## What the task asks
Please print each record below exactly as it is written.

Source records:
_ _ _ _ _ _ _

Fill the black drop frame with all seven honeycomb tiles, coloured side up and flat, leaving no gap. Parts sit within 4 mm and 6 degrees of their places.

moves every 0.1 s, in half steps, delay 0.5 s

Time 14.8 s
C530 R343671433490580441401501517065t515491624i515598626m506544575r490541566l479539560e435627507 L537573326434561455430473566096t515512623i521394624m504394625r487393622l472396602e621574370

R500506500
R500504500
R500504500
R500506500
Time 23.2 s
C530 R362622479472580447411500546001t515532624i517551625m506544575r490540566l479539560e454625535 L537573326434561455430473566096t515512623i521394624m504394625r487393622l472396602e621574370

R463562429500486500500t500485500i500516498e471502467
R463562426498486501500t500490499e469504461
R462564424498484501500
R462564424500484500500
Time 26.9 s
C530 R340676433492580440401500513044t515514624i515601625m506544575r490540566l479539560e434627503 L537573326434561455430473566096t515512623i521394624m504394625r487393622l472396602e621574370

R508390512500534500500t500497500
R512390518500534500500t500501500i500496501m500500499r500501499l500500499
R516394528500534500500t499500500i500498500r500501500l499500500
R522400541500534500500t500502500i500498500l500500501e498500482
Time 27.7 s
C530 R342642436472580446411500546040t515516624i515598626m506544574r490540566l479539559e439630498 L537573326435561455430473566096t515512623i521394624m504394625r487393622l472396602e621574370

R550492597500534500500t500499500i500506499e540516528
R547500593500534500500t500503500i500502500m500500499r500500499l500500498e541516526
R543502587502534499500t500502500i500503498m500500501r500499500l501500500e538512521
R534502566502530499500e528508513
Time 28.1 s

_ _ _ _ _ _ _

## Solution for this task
Fill the black drop frame with all seven honeycomb tiles, coloured side up and flat, leaving no gap. Parts sit within 4 mm and 6 degrees of their places.

moves every 0.1 s, in half steps, delay 0.5 s

Time 14.8 s
C530 R343671433490580441401501517065t515491624i515598626m506544575r490541566l479539560e435627507 L537573326434561455430473566096t515512623i521394624m504394625r487393622l472396602e621574370

R500506500
R500504500
R500504500
R500506500
Time 23.2 s
C530 R362622479472580447411500546001t515532624i517551625m506544575r490540566l479539560e454625535 L537573326434561455430473566096t515512623i521394624m504394625r487393622l472396602e621574370

R463562429500486500500t500485500i500516498e471502467
R463562426498486501500t500490499e469504461
R462564424498484501500
R462564424500484500500
Time 26.9 s
C530 R340676433492580440401500513044t515514624i515601625m506544575r490540566l479539560e434627503 L537573326434561455430473566096t515512623i521394624m504394625r487393622l472396602e621574370

R508390512500534500500t500497500
R512390518500534500500t500501500i500496501m500500499r500501499l500500499
R516394528500534500500t499500500i500498500r500501500l499500500
R522400541500534500500t500502500i500498500l500500501e498500482
Time 27.7 s
C530 R342642436472580446411500546040t515516624i515598626m506544574r490540566l479539559e439630498 L537573326435561455430473566096t515512623i521394624m504394625r487393622l472396602e621574370

R550492597500534500500t500499500i500506499e540516528
R547500593500534500500t500503500i500502500m500500499r500500499l500500498e541516526
R543502587502534499500t500502500i500503498m500500501r500499500l501500500e538512521
R534502566502530499500e528508513
Time 28.1 s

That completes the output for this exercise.